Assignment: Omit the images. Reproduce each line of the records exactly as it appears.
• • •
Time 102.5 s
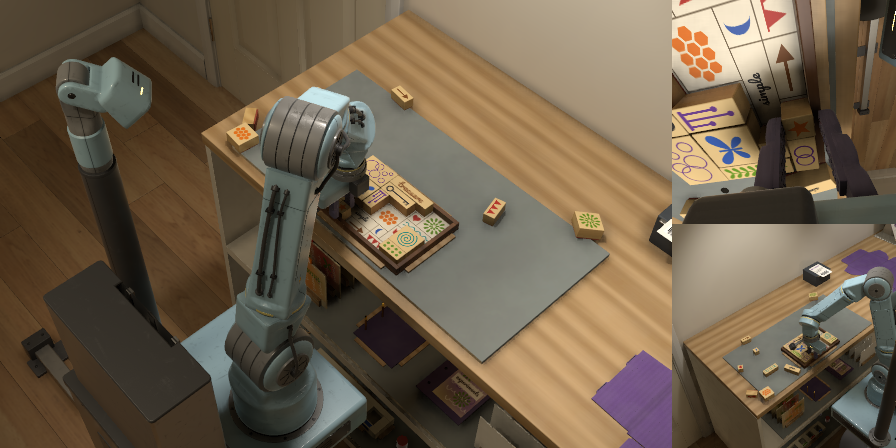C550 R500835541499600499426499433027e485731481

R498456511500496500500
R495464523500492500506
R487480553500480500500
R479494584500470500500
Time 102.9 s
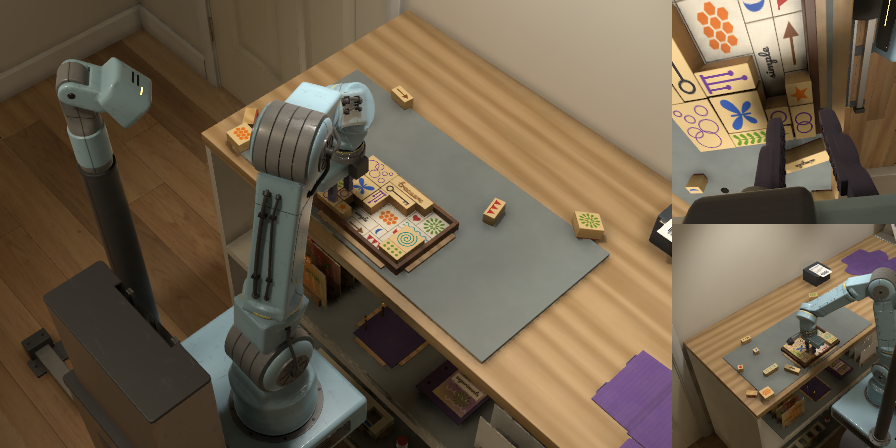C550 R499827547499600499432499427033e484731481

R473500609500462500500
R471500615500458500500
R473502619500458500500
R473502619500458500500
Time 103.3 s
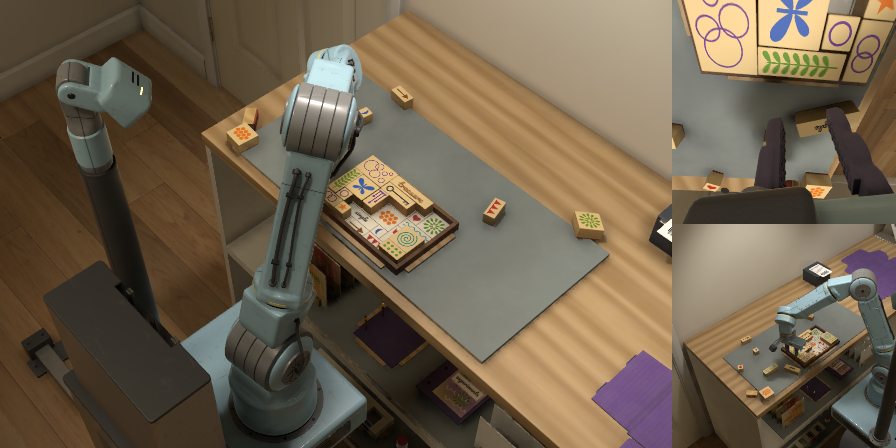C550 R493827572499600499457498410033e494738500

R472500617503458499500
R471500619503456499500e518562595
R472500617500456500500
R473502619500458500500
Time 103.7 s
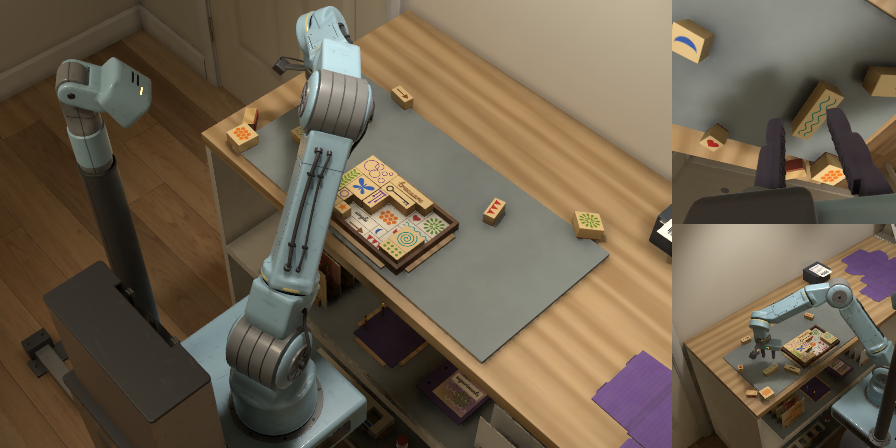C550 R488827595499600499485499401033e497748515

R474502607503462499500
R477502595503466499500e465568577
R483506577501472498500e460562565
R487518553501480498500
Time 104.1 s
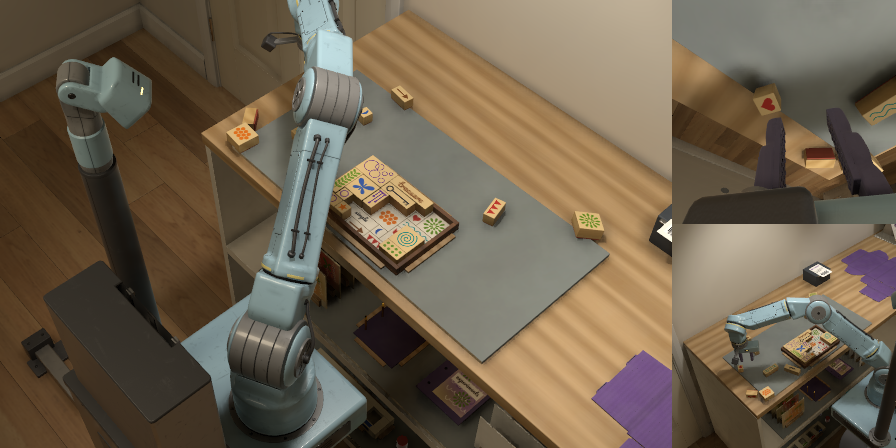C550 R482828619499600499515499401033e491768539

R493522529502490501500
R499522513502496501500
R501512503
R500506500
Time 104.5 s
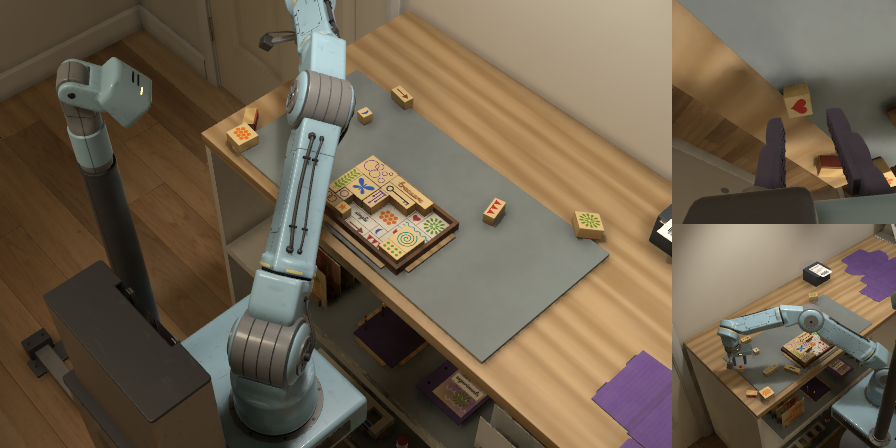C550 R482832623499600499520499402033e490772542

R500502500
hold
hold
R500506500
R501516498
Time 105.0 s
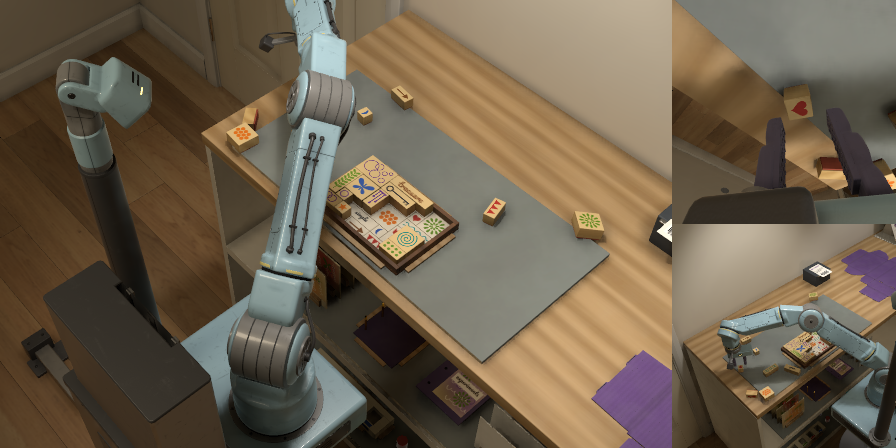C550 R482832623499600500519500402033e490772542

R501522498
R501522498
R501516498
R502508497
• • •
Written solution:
Time 102.5 s
C550 R500835541499600499426499433027e485731481

R498456511500496500500
R495464523500492500506
R487480553500480500500
R479494584500470500500
Time 102.9 s
C550 R499827547499600499432499427033e484731481

R473500609500462500500
R471500615500458500500
R473502619500458500500
R473502619500458500500
Time 103.3 s
C550 R493827572499600499457498410033e494738500

R472500617503458499500
R471500619503456499500e518562595
R472500617500456500500
R473502619500458500500
Time 103.7 s
C550 R488827595499600499485499401033e497748515

R474502607503462499500
R477502595503466499500e465568577
R483506577501472498500e460562565
R487518553501480498500
Time 104.1 s
C550 R482828619499600499515499401033e491768539

R493522529502490501500
R499522513502496501500
R501512503
R500506500
Time 104.5 s
C550 R482832623499600499520499402033e490772542

R500502500
hold
hold
R500506500
R501516498
Time 105.0 s
C550 R482832623499600500519500402033e490772542

R501522498
R501522498
R501516498
R502508497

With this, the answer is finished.